Pengelolaan record center juga menjadi perhatian dalam kegiatan tersebut. Keberadaan ruang penyimpanan arsip yang representatif perlu diikuti dengan pengelolaan sesuai prinsip dan kaidah kearsipan, sehingga arsip tidak hanya tersimpan, tetapi juga terlindungi dan mudah ditemukan kembali ketika dibutuhkan.
Sementara itu, di Kecamatan Kemang, Monev melihat pengelolaan kearsipan dari sisi yang tidak kalah penting, yakni dukungan sarana dan sumber daya manusia.
Kebutuhan penguatan record center, rak arsip, dan box arsip menjadi bagian dari pembahasan untuk mendukung terciptanya ruang penyimpanan yang lebih tertata, aman, dan menunjang kemudahan temu kembali arsip.
Dari sisi sumber daya manusia, Kecamatan Kemang telah memiliki arsiparis yang mendukung pengelolaan kearsipan. Namun, penguatan juga diperlukan pada masing-masing bidang agar pengelolaan arsip tidak hanya bertumpu pada satu bagian, melainkan menjadi tanggung jawab bersama di seluruh lingkungan kerja.
Dua lokasi dengan pembahasan yang berbeda tersebut menunjukkan bahwa membangun tata kelola kearsipan membutuhkan pendekatan yang menyeluruh. Ketertiban administrasi dan pemanfaatan sistem harus berjalan beriringan dengan ketersediaan ruang, peralatan, serta dukungan SDM yang memadai.

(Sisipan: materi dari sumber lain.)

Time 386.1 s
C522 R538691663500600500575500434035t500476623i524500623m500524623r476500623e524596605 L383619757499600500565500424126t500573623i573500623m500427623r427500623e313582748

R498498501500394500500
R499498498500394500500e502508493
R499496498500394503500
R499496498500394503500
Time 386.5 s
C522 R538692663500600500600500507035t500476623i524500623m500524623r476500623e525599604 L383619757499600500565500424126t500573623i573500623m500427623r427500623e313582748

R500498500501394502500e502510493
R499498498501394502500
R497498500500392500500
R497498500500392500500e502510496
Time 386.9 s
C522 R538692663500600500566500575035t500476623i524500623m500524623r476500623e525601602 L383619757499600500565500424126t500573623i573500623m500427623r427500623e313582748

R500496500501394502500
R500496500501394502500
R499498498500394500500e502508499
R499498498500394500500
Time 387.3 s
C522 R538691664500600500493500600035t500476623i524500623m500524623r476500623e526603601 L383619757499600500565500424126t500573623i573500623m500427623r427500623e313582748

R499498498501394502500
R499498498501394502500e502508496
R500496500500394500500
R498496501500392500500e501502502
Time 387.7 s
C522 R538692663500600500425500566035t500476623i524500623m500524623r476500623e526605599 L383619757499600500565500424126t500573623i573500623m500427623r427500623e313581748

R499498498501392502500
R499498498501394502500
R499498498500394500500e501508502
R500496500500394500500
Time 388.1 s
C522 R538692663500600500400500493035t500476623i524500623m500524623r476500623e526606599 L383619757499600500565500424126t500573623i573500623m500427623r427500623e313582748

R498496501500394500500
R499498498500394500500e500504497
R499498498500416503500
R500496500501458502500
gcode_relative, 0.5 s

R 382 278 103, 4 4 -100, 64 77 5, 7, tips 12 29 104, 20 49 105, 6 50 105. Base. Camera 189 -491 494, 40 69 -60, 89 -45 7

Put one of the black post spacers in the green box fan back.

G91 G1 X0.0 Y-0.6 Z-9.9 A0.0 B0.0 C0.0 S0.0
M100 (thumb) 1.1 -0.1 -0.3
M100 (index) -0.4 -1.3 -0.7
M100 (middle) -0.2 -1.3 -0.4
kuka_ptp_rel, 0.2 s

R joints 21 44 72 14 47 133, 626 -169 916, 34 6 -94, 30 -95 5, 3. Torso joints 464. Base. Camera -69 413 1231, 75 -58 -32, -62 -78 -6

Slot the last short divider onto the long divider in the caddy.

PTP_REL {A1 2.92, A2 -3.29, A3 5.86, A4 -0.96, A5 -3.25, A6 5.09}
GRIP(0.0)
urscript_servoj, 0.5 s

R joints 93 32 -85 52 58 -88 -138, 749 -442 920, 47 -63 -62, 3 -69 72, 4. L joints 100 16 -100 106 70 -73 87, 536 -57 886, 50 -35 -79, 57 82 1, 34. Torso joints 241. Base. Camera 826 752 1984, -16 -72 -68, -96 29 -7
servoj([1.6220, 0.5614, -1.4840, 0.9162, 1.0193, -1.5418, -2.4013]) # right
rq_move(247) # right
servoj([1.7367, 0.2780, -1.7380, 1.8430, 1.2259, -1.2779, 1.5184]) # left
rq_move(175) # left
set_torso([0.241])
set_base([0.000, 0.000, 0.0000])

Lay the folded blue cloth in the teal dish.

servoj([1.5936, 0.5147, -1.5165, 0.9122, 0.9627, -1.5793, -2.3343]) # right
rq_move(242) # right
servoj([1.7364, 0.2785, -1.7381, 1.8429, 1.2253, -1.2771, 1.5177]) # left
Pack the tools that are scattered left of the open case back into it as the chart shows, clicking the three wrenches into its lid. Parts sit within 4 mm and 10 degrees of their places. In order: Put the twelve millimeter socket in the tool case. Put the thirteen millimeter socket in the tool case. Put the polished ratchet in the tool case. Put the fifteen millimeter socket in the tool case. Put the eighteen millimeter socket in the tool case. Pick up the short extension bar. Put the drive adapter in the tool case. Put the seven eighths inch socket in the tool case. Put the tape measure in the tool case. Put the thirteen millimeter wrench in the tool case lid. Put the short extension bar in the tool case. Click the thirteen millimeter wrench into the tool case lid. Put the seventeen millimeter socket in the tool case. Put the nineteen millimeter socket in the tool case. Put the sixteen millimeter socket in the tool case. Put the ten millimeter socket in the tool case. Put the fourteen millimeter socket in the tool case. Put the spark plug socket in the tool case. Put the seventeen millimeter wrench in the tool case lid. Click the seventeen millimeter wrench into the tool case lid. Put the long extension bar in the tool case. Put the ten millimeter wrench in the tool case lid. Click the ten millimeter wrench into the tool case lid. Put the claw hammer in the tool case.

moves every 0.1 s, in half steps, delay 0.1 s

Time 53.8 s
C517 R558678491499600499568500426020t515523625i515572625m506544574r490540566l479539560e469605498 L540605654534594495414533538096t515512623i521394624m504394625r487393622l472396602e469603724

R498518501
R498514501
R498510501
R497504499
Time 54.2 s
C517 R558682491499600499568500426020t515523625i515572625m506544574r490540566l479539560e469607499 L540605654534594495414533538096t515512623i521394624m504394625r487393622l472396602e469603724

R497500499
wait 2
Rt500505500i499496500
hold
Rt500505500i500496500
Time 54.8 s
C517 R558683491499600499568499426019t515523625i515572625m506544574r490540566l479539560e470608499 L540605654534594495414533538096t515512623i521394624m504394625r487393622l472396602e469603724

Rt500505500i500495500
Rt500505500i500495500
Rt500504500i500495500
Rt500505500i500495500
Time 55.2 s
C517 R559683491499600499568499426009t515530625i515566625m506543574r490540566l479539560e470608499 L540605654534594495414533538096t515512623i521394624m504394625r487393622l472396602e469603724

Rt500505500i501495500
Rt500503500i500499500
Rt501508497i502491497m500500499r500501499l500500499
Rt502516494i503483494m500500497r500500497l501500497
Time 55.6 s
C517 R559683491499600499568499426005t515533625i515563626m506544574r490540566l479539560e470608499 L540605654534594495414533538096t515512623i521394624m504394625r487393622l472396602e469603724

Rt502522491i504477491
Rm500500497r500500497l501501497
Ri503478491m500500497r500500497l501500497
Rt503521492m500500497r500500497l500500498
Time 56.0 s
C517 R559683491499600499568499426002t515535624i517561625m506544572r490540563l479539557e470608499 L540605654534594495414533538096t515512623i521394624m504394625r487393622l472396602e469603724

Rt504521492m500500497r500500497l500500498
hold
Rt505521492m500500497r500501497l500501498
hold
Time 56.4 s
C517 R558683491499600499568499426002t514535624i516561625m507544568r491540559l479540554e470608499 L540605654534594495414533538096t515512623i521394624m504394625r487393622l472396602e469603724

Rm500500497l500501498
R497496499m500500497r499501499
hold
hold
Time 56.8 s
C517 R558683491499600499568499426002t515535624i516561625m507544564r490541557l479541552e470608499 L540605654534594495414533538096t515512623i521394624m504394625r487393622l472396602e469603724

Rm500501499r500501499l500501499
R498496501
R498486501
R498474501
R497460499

Lebih jauh, budaya tertib arsip juga perlu dibangun hingga ke tingkat pemerintah desa dan masyarakat. Arsip bukan semata-mata dokumen yang disimpan di kantor pemerintahan, melainkan rekaman kegiatan, sumber informasi, bukti pertanggungjawaban, sekaligus bagian dari memori perjalanan sebuah organisasi dan masyarakat.
Karena itu, Monitoring dan Evaluasi Kearsipan tidak berhenti pada kegiatan melihat dan menilai. Monev menjadi ruang untuk berdiskusi, memahami kondisi di lapangan, sekaligus menemukan langkah-langkah perbaikan yang dapat dilakukan secara bertahap.
Pada akhirnya, tertib arsip bukanlah pekerjaan yang selesai dalam satu kegiatan. Ia dibangun dari kebiasaan: proses surat-menyurat yang tertib, arsip yang dikelola sesuai ketentuan, ruang penyimpanan yang memadai, serta sumber daya manusia yang memiliki kepedulian terhadap arsip.
Sebab arsip yang tertata hari ini bukan hanya memudahkan pekerjaan esok hari, tetapi juga menjaga informasi dan memori pemerintahan untuk masa yang akan datang.